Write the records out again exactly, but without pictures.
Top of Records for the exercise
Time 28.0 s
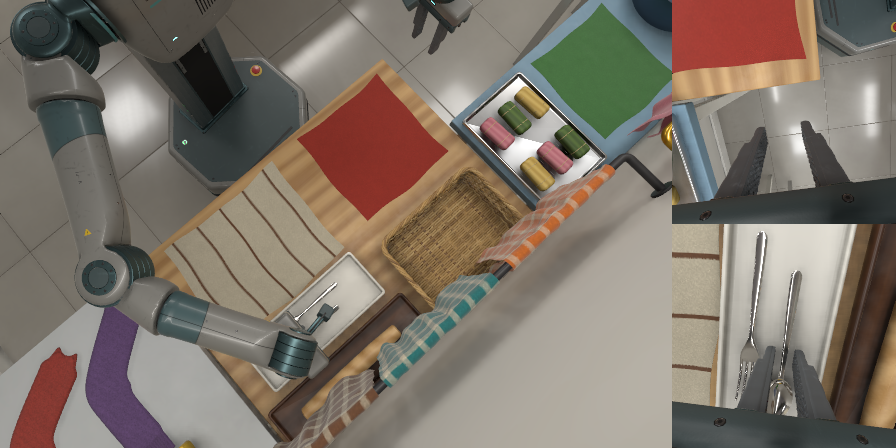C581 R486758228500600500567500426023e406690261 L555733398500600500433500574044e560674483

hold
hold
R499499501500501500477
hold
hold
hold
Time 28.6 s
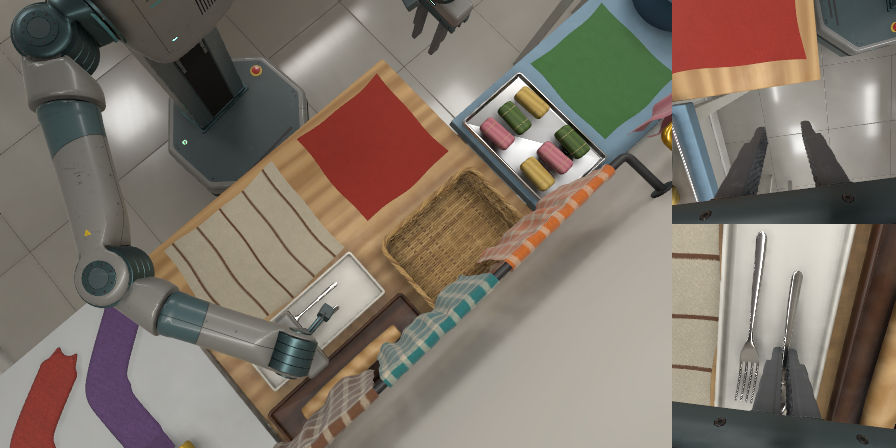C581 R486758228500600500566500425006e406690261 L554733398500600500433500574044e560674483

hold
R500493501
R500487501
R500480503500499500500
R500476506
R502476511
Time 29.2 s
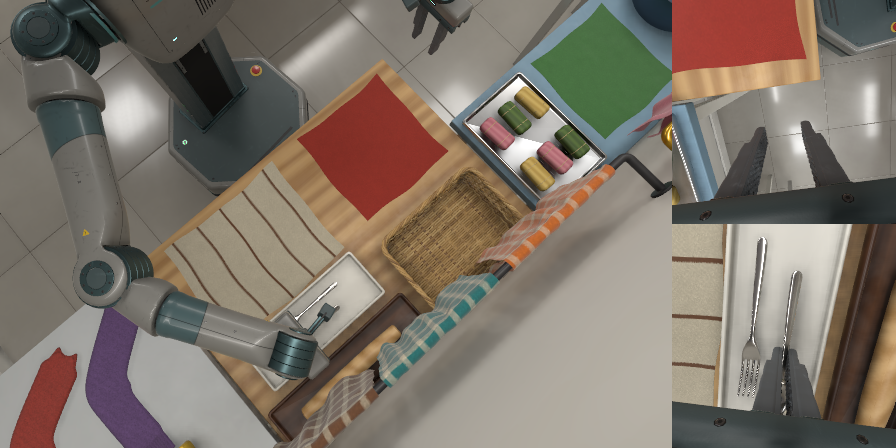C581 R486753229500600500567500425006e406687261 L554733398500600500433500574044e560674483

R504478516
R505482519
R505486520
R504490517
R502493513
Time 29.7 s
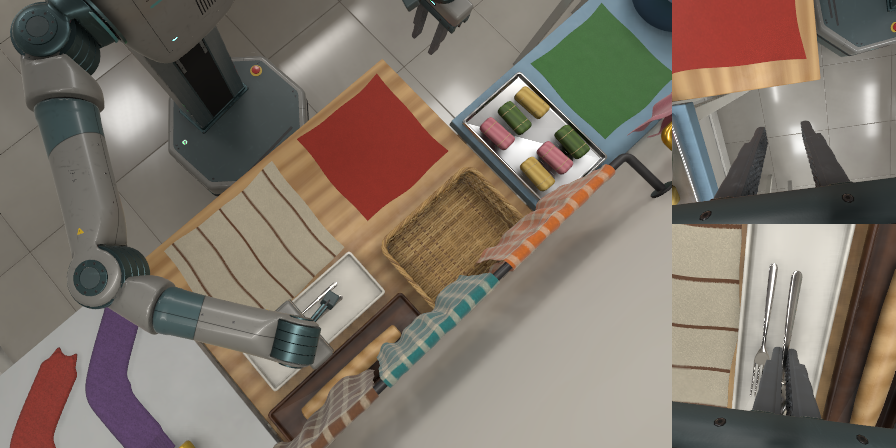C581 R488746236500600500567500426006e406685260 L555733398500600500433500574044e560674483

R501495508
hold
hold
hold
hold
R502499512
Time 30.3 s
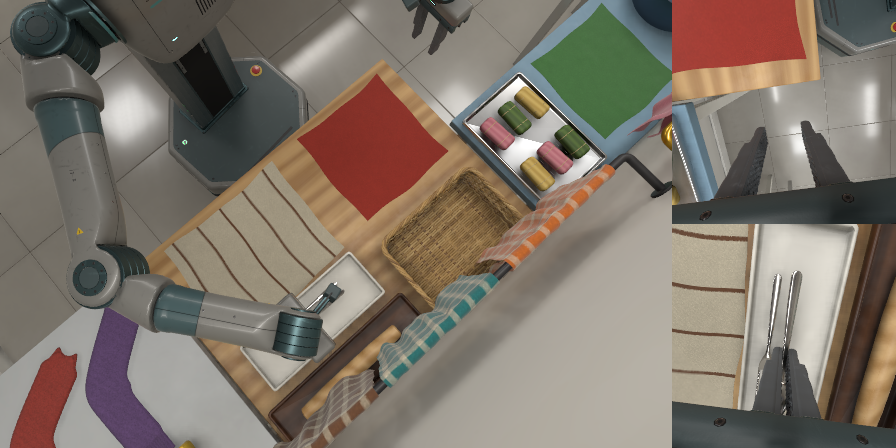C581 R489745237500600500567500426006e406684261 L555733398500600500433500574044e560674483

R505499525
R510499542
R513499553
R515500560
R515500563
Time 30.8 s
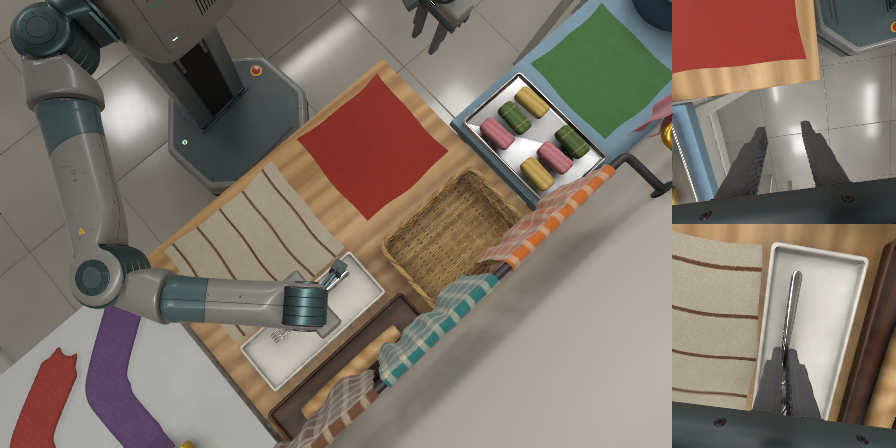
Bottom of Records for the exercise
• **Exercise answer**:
Time 28.0 s
C581 R486758228500600500567500426023e406690261 L555733398500600500433500574044e560674483

hold
hold
R499499501500501500477
hold
hold
hold
Time 28.6 s
C581 R486758228500600500566500425006e406690261 L554733398500600500433500574044e560674483

hold
R500493501
R500487501
R500480503500499500500
R500476506
R502476511
Time 29.2 s
C581 R486753229500600500567500425006e406687261 L554733398500600500433500574044e560674483

R504478516
R505482519
R505486520
R504490517
R502493513
Time 29.7 s
C581 R488746236500600500567500426006e406685260 L555733398500600500433500574044e560674483

R501495508
hold
hold
hold
hold
R502499512
Time 30.3 s
C581 R489745237500600500567500426006e406684261 L555733398500600500433500574044e560674483

R505499525
R510499542
R513499553
R515500560
R515500563
Time 30.8 s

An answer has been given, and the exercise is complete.